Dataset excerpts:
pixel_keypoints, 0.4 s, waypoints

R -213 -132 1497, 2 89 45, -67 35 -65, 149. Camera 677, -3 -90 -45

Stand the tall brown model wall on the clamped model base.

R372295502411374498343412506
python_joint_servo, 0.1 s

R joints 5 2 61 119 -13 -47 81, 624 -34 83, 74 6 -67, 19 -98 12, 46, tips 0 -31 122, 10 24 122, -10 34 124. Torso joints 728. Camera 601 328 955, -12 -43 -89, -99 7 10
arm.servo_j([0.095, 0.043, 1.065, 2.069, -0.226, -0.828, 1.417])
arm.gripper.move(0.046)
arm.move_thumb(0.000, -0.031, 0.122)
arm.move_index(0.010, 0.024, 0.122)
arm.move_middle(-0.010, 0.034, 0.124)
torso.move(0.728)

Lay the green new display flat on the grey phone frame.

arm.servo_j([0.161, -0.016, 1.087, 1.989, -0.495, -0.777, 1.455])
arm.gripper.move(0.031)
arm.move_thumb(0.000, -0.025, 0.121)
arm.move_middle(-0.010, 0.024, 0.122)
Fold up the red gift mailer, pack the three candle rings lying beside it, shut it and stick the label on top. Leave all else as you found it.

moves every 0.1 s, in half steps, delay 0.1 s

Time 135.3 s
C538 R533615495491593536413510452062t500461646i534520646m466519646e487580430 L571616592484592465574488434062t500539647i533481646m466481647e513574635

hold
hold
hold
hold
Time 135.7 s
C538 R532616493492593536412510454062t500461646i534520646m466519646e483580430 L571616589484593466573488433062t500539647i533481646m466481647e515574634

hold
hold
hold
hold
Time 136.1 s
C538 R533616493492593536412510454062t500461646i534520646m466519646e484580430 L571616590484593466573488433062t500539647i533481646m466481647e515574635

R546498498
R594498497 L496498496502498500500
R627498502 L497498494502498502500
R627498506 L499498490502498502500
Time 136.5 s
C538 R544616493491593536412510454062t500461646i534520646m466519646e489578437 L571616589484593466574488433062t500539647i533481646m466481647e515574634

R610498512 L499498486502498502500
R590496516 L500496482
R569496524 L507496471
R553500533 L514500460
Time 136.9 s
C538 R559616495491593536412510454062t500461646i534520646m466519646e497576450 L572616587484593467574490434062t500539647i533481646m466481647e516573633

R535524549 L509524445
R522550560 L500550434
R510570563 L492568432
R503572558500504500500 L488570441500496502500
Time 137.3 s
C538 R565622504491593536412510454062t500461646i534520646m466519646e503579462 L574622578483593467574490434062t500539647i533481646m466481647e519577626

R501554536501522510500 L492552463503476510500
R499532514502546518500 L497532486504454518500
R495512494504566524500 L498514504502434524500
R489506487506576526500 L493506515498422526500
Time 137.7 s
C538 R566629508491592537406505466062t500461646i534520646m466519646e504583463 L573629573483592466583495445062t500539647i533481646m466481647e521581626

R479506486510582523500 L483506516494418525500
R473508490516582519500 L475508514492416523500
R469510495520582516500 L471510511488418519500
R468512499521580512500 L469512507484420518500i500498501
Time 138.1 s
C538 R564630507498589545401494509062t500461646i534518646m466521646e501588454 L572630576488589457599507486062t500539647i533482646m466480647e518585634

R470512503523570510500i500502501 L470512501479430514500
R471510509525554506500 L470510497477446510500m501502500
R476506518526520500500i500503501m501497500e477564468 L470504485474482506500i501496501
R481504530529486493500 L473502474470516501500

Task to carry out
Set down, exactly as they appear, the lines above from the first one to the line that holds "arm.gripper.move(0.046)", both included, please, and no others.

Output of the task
pixel_keypoints, 0.4 s, waypoints

R -213 -132 1497, 2 89 45, -67 35 -65, 149. Camera 677, -3 -90 -45

Stand the tall brown model wall on the clamped model base.

R372295502411374498343412506
python_joint_servo, 0.1 s

R joints 5 2 61 119 -13 -47 81, 624 -34 83, 74 6 -67, 19 -98 12, 46, tips 0 -31 122, 10 24 122, -10 34 124. Torso joints 728. Camera 601 328 955, -12 -43 -89, -99 7 10
arm.servo_j([0.095, 0.043, 1.065, 2.069, -0.226, -0.828, 1.417])
arm.gripper.move(0.046)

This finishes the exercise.